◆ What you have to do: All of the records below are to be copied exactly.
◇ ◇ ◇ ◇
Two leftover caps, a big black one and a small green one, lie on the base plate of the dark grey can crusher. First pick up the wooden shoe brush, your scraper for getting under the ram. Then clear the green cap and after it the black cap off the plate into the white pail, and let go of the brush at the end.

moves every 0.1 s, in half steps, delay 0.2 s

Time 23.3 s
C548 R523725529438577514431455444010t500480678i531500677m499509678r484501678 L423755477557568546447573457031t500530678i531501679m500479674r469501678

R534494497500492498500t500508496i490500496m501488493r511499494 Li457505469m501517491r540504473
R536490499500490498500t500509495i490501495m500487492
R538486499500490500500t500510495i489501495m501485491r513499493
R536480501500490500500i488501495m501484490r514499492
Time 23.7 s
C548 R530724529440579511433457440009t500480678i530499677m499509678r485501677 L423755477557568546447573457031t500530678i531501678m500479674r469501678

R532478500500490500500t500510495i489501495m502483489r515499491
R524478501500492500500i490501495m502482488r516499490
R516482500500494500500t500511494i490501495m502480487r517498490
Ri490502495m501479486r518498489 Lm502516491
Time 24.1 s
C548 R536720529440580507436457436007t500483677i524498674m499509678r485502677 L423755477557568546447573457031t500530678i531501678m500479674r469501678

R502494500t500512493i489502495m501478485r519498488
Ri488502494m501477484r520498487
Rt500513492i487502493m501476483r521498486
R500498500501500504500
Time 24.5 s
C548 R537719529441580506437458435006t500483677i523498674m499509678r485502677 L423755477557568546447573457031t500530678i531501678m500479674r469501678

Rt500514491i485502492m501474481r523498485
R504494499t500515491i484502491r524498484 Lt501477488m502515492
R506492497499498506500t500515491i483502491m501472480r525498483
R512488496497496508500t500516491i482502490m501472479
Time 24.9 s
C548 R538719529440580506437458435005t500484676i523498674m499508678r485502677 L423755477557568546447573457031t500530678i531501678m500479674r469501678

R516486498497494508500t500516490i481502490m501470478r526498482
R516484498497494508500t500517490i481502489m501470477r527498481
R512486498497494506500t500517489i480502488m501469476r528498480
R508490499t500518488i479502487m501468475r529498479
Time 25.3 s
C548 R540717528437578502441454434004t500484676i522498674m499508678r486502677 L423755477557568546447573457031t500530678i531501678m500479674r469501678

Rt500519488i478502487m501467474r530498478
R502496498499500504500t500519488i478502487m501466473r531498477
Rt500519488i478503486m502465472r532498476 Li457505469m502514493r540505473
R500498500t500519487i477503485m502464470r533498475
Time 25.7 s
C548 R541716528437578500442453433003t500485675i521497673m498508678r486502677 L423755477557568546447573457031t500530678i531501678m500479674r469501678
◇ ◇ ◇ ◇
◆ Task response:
Two leftover caps, a big black one and a small green one, lie on the base plate of the dark grey can crusher. First pick up the wooden shoe brush, your scraper for getting under the ram. Then clear the green cap and after it the black cap off the plate into the white pail, and let go of the brush at the end.

moves every 0.1 s, in half steps, delay 0.2 s

Time 23.3 s
C548 R523725529438577514431455444010t500480678i531500677m499509678r484501678 L423755477557568546447573457031t500530678i531501679m500479674r469501678

R534494497500492498500t500508496i490500496m501488493r511499494 Li457505469m501517491r540504473
R536490499500490498500t500509495i490501495m500487492
R538486499500490500500t500510495i489501495m501485491r513499493
R536480501500490500500i488501495m501484490r514499492
Time 23.7 s
C548 R530724529440579511433457440009t500480678i530499677m499509678r485501677 L423755477557568546447573457031t500530678i531501678m500479674r469501678

R532478500500490500500t500510495i489501495m502483489r515499491
R524478501500492500500i490501495m502482488r516499490
R516482500500494500500t500511494i490501495m502480487r517498490
Ri490502495m501479486r518498489 Lm502516491
Time 24.1 s
C548 R536720529440580507436457436007t500483677i524498674m499509678r485502677 L423755477557568546447573457031t500530678i531501678m500479674r469501678

R502494500t500512493i489502495m501478485r519498488
Ri488502494m501477484r520498487
Rt500513492i487502493m501476483r521498486
R500498500501500504500
Time 24.5 s
C548 R537719529441580506437458435006t500483677i523498674m499509678r485502677 L423755477557568546447573457031t500530678i531501678m500479674r469501678

Rt500514491i485502492m501474481r523498485
R504494499t500515491i484502491r524498484 Lt501477488m502515492
R506492497499498506500t500515491i483502491m501472480r525498483
R512488496497496508500t500516491i482502490m501472479
Time 24.9 s
C548 R538719529440580506437458435005t500484676i523498674m499508678r485502677 L423755477557568546447573457031t500530678i531501678m500479674r469501678

R516486498497494508500t500516490i481502490m501470478r526498482
R516484498497494508500t500517490i481502489m501470477r527498481
R512486498497494506500t500517489i480502488m501469476r528498480
R508490499t500518488i479502487m501468475r529498479
Time 25.3 s
C548 R540717528437578502441454434004t500484676i522498674m499508678r486502677 L423755477557568546447573457031t500530678i531501678m500479674r469501678

Rt500519488i478502487m501467474r530498478
R502496498499500504500t500519488i478502487m501466473r531498477
Rt500519488i478503486m502465472r532498476 Li457505469m502514493r540505473
R500498500t500519487i477503485m502464470r533498475
Time 25.7 s
C548 R541716528437578500442453433003t500485675i521497673m498508678r486502677 L423755477557568546447573457031t500530678i531501678m500479674r469501678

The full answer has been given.